SMART claims model

[Dunmail]

https://github.com/nhsconnect/gpconnect/blob/develop/pages/integration/integration_cross_organisation_audit_and_provenance.md

The SMART claims model predates FHIR and lacks some granularity; further, it was designed around the SMART use-case i.e. application integration on a per-patient basis. This limits its utility for managing claims on an API, e.g. when using operations. How do you permit Patient/12345/$foo but reject Patient/12345/$bar?

It is possible to use claims that map directly to the FHIR paradigm. For example: https://github.com/BlackPearSw/jwt-claims-fhir/blob/master/jwt-claims-fhir.md

[james-answer]

The current GP Connect JWT is only used for auditing of requests and not controlling what access a consumer has to a provider as the consumer creates the JWT.
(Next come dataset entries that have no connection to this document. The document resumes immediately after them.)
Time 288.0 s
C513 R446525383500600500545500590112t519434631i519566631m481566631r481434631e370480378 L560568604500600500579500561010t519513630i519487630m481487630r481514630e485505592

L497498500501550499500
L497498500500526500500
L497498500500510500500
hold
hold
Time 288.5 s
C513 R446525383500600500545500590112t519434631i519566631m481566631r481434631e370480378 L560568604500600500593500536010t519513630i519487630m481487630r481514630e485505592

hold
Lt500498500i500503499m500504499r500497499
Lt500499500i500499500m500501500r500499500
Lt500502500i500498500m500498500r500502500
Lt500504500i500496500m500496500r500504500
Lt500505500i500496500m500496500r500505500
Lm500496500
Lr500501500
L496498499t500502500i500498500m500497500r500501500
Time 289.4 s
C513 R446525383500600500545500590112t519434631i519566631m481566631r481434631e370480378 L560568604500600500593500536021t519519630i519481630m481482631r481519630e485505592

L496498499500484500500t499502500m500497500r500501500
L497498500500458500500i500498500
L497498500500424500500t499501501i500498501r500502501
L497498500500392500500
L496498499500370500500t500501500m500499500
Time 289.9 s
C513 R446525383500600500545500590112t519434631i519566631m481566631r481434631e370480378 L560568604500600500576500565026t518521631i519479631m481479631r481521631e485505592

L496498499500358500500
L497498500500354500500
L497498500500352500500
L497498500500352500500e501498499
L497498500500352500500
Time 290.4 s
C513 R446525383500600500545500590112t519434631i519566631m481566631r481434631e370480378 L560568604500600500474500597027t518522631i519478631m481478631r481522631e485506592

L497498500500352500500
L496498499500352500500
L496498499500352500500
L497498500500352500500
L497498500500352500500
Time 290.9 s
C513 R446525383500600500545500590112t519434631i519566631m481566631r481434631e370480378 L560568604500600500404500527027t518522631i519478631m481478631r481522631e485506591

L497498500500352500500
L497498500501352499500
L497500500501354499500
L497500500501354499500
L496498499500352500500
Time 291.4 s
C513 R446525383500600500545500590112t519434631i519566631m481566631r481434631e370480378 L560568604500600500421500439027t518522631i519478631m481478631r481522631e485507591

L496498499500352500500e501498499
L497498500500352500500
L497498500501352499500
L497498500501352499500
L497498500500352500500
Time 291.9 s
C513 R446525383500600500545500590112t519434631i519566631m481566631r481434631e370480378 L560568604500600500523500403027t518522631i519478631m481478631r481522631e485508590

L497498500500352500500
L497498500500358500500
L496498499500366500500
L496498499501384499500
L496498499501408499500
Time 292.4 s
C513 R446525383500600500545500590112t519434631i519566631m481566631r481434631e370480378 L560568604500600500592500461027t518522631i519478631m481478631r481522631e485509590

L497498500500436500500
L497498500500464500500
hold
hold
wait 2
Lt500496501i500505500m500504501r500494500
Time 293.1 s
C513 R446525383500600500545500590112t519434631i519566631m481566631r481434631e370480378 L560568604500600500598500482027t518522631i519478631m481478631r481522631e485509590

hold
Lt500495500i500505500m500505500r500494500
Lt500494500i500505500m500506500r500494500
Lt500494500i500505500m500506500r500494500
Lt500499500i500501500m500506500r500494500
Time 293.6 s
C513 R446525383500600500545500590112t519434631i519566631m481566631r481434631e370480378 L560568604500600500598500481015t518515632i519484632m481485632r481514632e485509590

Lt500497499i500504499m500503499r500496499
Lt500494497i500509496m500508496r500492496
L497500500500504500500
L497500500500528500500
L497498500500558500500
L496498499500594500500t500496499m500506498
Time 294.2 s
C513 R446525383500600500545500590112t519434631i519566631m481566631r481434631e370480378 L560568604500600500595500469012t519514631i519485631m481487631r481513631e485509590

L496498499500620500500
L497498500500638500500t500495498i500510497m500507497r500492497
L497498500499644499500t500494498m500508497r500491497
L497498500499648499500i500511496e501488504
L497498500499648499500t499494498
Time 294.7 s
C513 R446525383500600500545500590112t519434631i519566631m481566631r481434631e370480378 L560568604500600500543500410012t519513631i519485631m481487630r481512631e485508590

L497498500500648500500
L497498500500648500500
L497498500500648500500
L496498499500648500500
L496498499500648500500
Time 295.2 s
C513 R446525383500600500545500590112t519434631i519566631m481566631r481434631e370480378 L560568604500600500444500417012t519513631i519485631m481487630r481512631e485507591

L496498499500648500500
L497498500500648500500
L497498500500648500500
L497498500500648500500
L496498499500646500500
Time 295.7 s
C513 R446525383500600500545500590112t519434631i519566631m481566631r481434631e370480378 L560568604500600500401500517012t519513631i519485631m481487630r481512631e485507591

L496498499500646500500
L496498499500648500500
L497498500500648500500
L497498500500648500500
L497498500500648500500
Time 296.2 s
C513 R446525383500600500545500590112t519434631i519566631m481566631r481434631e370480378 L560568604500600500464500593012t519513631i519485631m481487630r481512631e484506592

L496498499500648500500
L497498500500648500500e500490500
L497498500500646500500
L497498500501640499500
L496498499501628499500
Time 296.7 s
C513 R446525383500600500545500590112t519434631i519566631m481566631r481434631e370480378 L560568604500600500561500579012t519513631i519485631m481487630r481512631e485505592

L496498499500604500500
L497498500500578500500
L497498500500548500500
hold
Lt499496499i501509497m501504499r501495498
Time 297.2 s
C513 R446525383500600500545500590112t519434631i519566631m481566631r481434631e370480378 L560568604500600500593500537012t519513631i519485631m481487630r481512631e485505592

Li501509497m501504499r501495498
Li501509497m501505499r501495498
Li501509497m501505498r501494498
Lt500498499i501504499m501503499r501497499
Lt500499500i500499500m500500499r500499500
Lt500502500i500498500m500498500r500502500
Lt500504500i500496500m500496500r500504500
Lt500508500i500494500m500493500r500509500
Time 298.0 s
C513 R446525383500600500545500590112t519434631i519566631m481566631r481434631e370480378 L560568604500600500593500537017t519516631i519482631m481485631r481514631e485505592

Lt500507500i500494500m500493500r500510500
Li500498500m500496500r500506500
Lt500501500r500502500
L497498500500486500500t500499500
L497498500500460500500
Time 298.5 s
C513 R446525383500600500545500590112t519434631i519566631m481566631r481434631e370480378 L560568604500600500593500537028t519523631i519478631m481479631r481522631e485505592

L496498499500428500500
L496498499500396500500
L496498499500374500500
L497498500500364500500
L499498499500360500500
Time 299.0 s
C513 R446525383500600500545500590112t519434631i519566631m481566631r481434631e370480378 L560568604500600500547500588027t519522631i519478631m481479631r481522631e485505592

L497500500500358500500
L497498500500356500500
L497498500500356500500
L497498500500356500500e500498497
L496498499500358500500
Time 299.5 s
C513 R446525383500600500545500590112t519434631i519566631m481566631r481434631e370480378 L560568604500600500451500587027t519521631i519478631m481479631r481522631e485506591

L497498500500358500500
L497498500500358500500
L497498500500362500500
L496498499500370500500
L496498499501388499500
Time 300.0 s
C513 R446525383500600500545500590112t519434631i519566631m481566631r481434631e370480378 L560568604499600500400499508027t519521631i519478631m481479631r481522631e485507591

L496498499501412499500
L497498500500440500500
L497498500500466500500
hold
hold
This is probably more useful for consideration by the stratigic auth team as the stratigic auth solution will generate a signed JWT which will grant access to more specific resources by a consumer. This therefore might not be relevant at this time to GP Connect but may need to be passed onto the appropriate team.

[james-answer]

We are not going to be changing the JWT until the stratigic auth solution has been finalised and once it is we will not have control of the content of the JWT therefore from the perspective of GP Connect we are not going to do anything with this so we I am going to close the issue.

The stratigic auth team are aware of the options available and have been conducting planning on what access control they want to have.